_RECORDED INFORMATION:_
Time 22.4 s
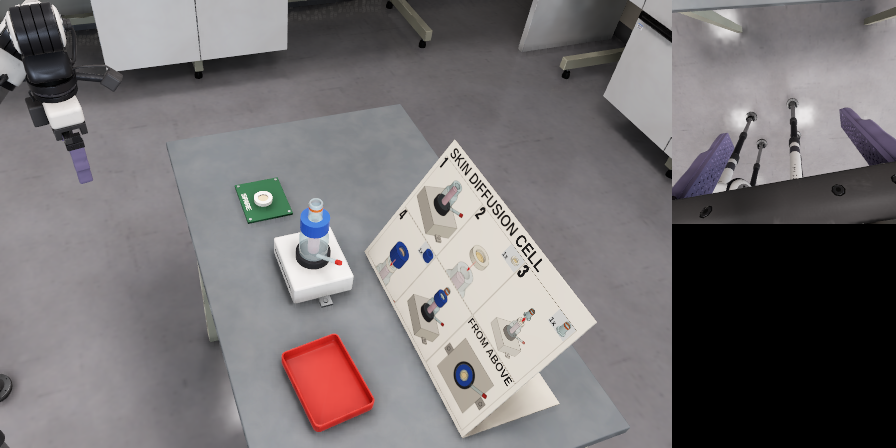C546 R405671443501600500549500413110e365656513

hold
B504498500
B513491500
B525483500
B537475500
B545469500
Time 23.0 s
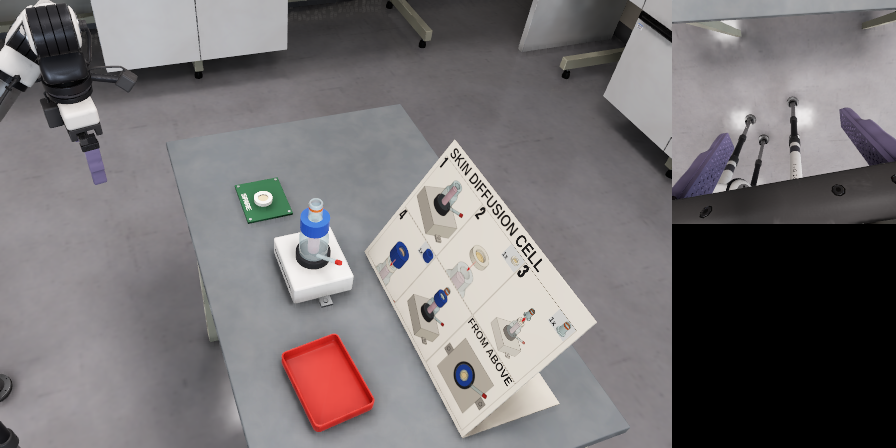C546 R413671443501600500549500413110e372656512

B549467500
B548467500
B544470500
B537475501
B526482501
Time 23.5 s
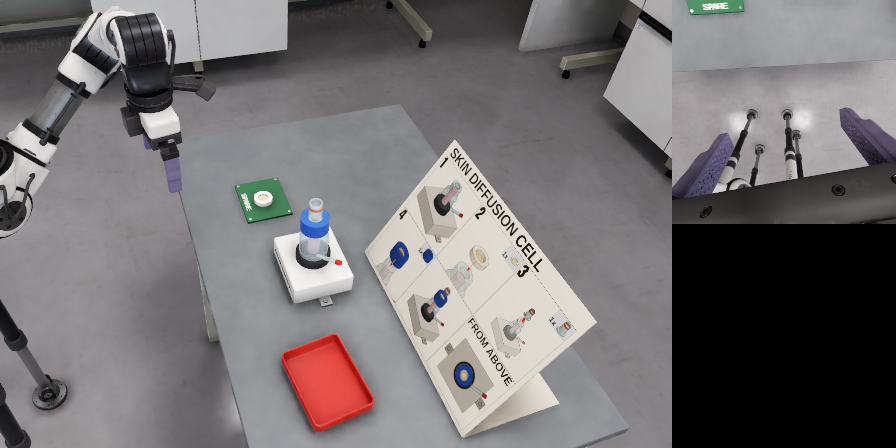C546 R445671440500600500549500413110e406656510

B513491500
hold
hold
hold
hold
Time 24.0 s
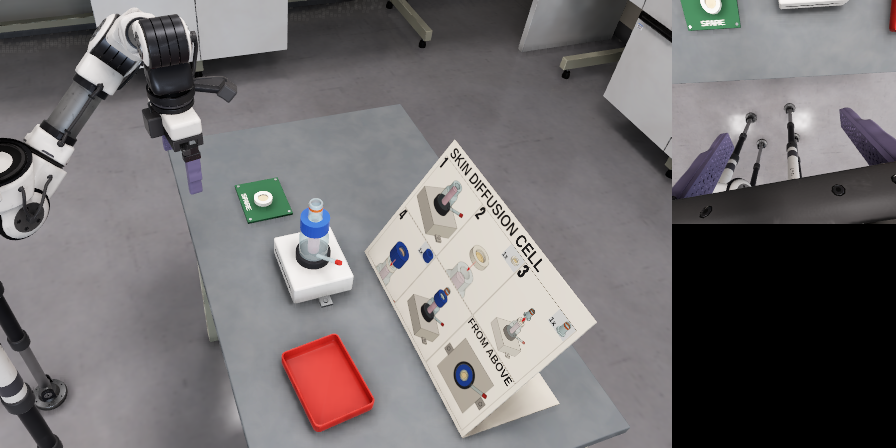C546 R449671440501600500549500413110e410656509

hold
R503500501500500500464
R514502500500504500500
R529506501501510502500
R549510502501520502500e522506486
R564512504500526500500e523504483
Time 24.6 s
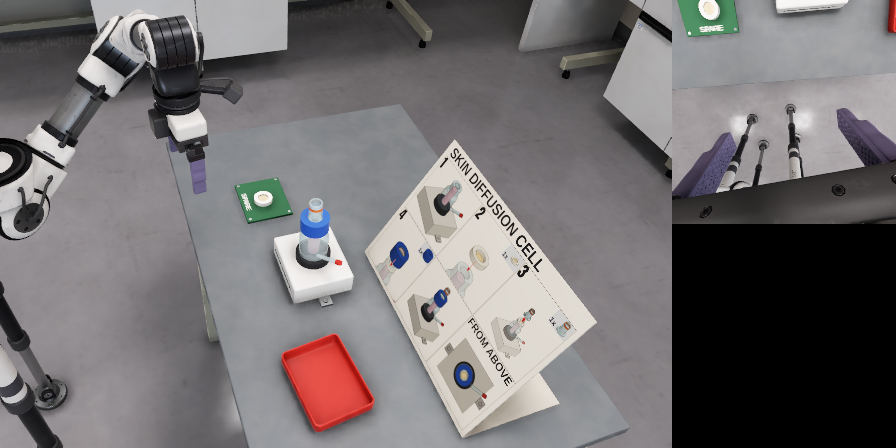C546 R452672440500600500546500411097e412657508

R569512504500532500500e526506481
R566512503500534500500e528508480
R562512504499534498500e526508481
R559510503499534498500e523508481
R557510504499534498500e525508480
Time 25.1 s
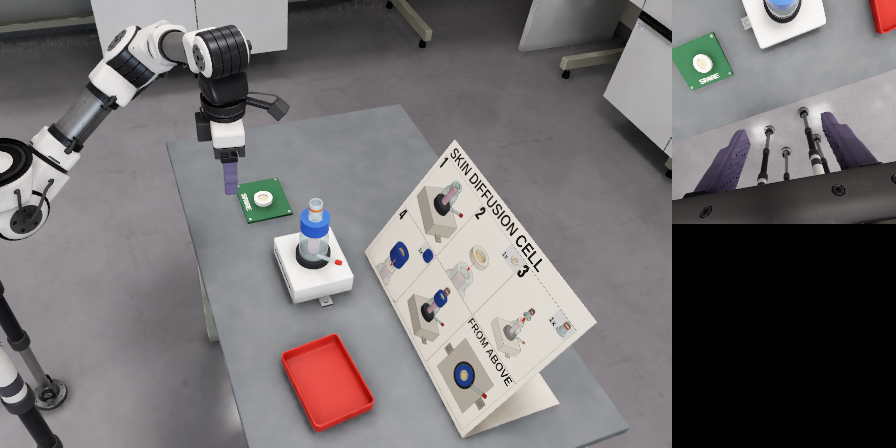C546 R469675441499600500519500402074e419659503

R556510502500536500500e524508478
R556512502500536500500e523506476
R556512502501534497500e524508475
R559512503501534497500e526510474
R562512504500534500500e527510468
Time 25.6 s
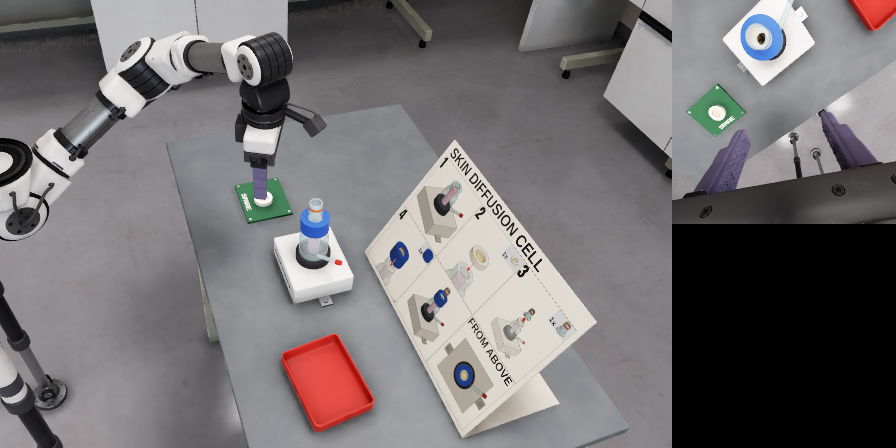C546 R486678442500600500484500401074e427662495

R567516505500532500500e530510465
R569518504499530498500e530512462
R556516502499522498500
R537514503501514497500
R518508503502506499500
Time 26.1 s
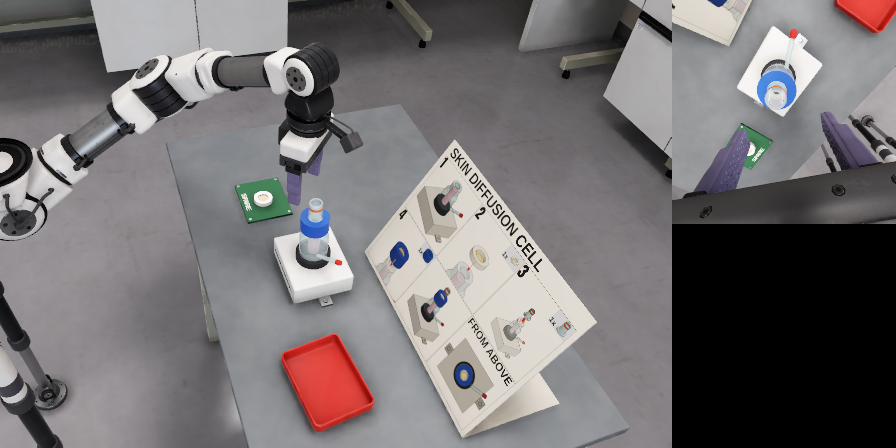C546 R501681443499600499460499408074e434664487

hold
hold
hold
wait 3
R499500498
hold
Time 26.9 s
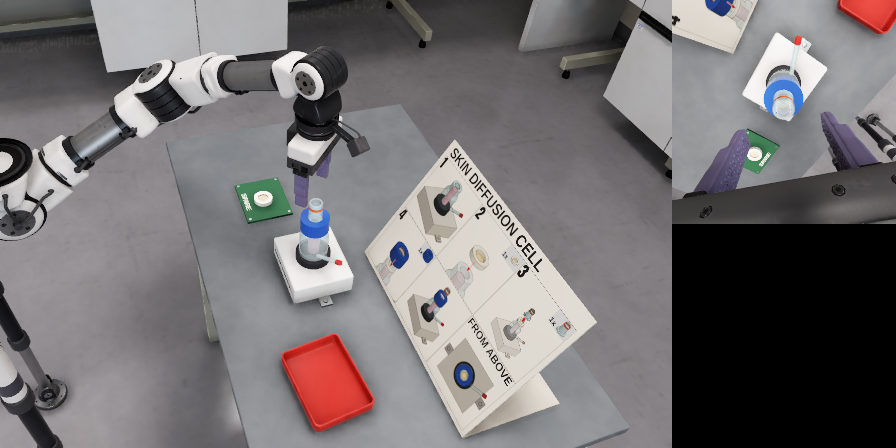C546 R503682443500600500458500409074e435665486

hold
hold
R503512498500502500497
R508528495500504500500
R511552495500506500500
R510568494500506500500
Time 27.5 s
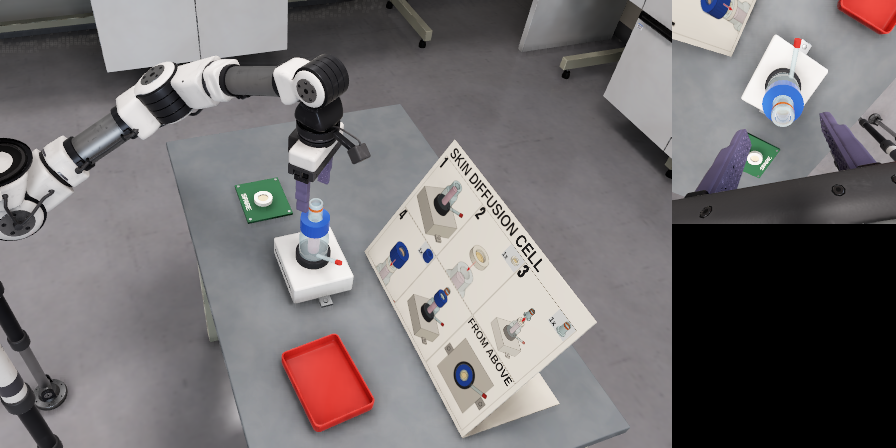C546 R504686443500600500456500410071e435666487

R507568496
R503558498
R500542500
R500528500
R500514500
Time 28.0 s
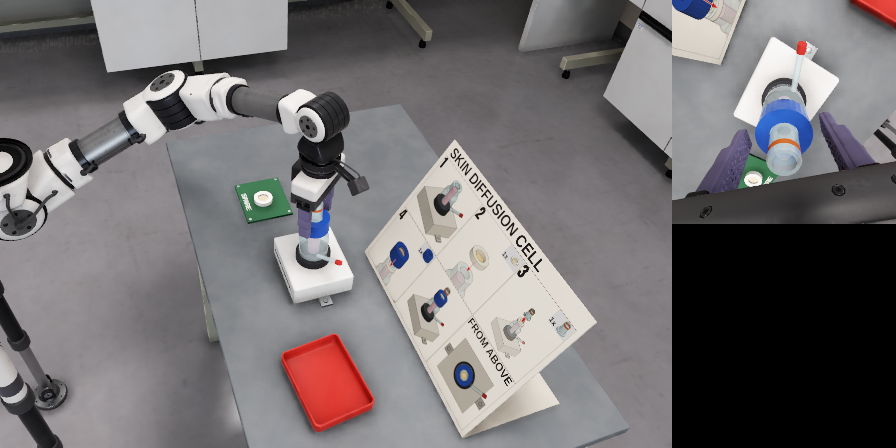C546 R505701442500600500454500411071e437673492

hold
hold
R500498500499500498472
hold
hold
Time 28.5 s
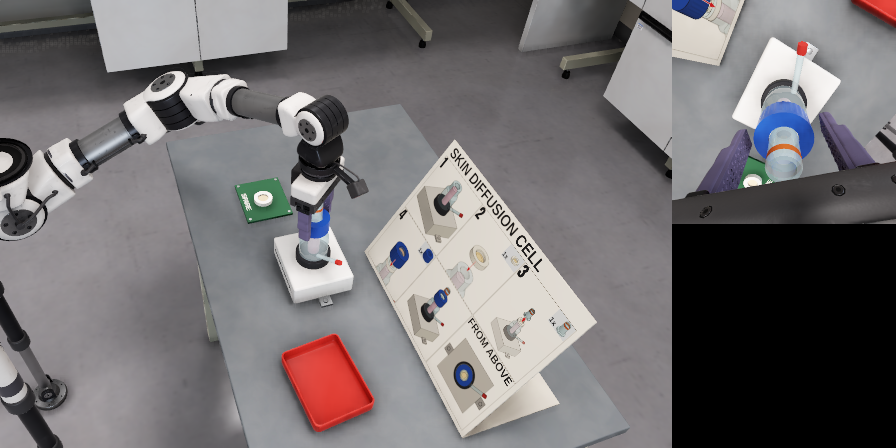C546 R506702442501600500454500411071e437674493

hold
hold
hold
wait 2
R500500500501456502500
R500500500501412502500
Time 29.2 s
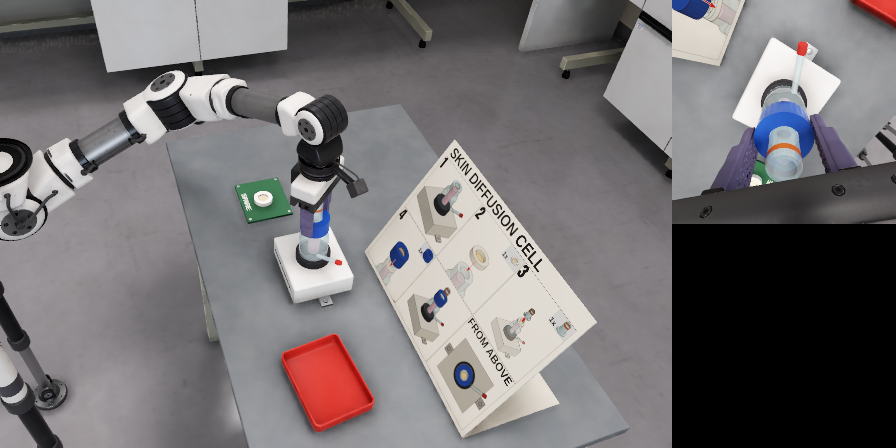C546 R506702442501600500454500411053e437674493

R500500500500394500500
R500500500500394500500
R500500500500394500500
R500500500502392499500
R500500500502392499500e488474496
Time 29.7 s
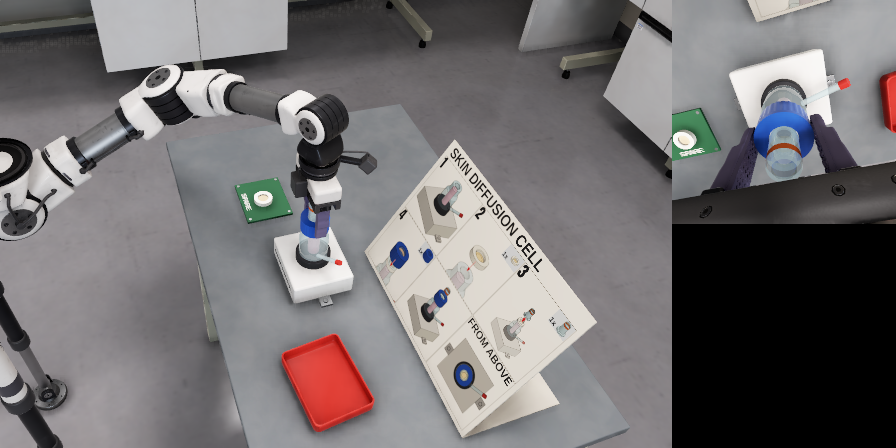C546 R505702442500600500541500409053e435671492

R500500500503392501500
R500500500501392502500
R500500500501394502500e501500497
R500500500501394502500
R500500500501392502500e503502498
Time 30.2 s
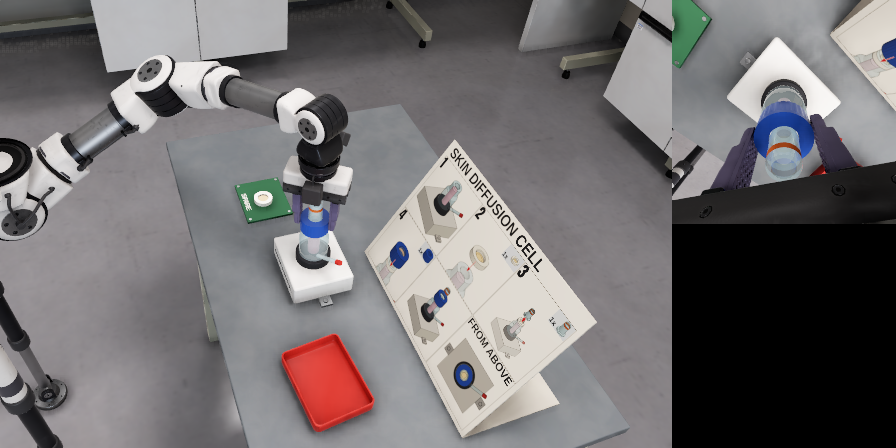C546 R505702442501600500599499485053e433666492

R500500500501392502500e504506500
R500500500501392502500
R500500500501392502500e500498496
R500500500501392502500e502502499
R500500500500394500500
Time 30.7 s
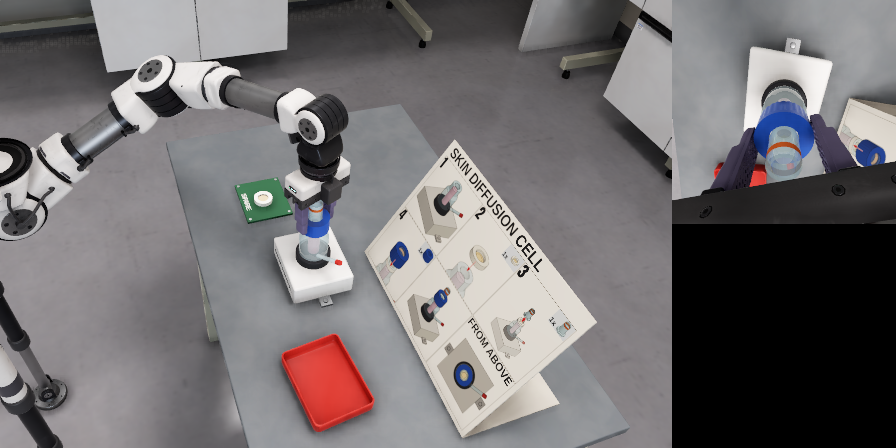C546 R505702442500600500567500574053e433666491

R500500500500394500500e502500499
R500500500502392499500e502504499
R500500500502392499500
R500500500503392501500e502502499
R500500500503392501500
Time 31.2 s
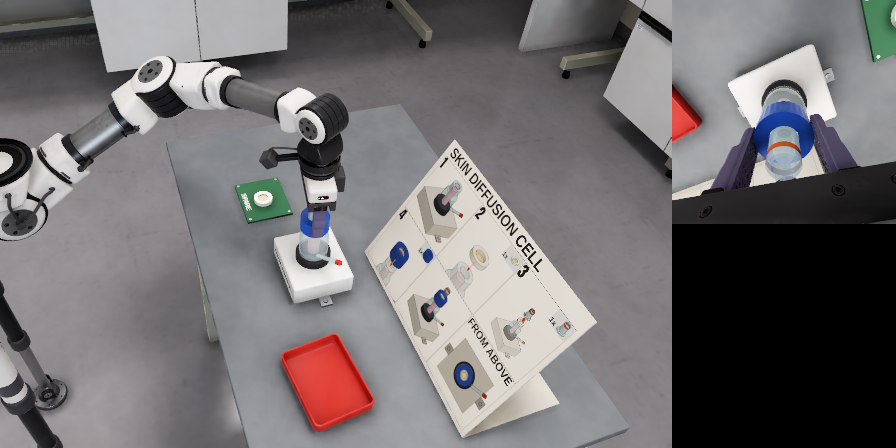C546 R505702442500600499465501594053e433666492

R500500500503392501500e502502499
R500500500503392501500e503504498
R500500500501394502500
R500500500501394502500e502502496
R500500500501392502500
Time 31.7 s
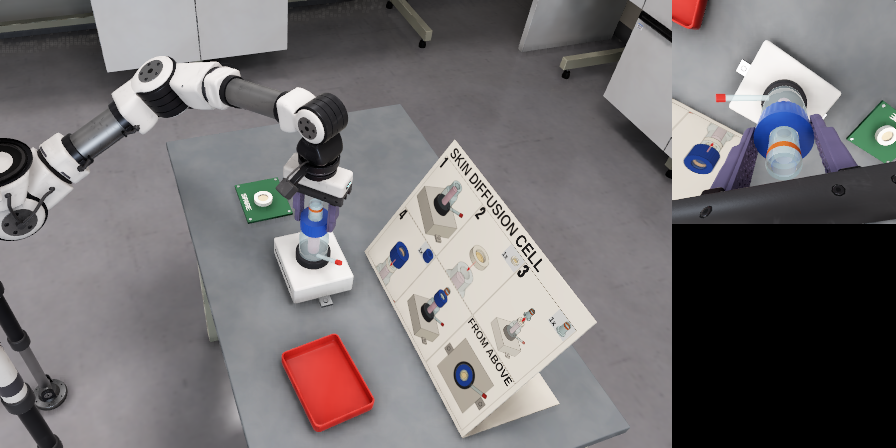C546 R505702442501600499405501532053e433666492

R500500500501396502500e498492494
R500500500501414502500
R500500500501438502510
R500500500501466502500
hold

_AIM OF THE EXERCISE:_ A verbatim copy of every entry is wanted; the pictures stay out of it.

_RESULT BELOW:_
Time 22.4 s
C546 R405671443501600500549500413110e365656513

hold
B504498500
B513491500
B525483500
B537475500
B545469500
Time 23.0 s
C546 R413671443501600500549500413110e372656512

B549467500
B548467500
B544470500
B537475501
B526482501
Time 23.5 s
C546 R445671440500600500549500413110e406656510

B513491500
hold
hold
hold
hold
Time 24.0 s
C546 R449671440501600500549500413110e410656509

hold
R503500501500500500464
R514502500500504500500
R529506501501510502500
R549510502501520502500e522506486
R564512504500526500500e523504483
Time 24.6 s
C546 R452672440500600500546500411097e412657508

R569512504500532500500e526506481
R566512503500534500500e528508480
R562512504499534498500e526508481
R559510503499534498500e523508481
R557510504499534498500e525508480
Time 25.1 s
C546 R469675441499600500519500402074e419659503

R556510502500536500500e524508478
R556512502500536500500e523506476
R556512502501534497500e524508475
R559512503501534497500e526510474
R562512504500534500500e527510468
Time 25.6 s
C546 R486678442500600500484500401074e427662495

R567516505500532500500e530510465
R569518504499530498500e530512462
R556516502499522498500
R537514503501514497500
R518508503502506499500
Time 26.1 s
C546 R501681443499600499460499408074e434664487

hold
hold
hold
wait 3
R499500498
hold
Time 26.9 s
C546 R503682443500600500458500409074e435665486

hold
hold
R503512498500502500497
R508528495500504500500
R511552495500506500500
R510568494500506500500
Time 27.5 s
C546 R504686443500600500456500410071e435666487

R507568496
R503558498
R500542500
R500528500
R500514500
Time 28.0 s
C546 R505701442500600500454500411071e437673492

hold
hold
R500498500499500498472
hold
hold
Time 28.5 s
C546 R506702442501600500454500411071e437674493

hold
hold
hold
wait 2
R500500500501456502500
R500500500501412502500
Time 29.2 s
C546 R506702442501600500454500411053e437674493

R500500500500394500500
R500500500500394500500
R500500500500394500500
R500500500502392499500
R500500500502392499500e488474496
Time 29.7 s
C546 R505702442500600500541500409053e435671492

R500500500503392501500
R500500500501392502500
R500500500501394502500e501500497
R500500500501394502500
R500500500501392502500e503502498
Time 30.2 s
C546 R505702442501600500599499485053e433666492

R500500500501392502500e504506500
R500500500501392502500
R500500500501392502500e500498496
R500500500501392502500e502502499
R500500500500394500500
Time 30.7 s
C546 R505702442500600500567500574053e433666491

R500500500500394500500e502500499
R500500500502392499500e502504499
R500500500502392499500
R500500500503392501500e502502499
R500500500503392501500
Time 31.2 s
C546 R505702442500600499465501594053e433666492

R500500500503392501500e502502499
R500500500503392501500e503504498
R500500500501394502500
R500500500501394502500e502502496
R500500500501392502500
Time 31.7 s
C546 R505702442501600499405501532053e433666492

R500500500501396502500e498492494
R500500500501414502500
R500500500501438502510
R500500500501466502500
hold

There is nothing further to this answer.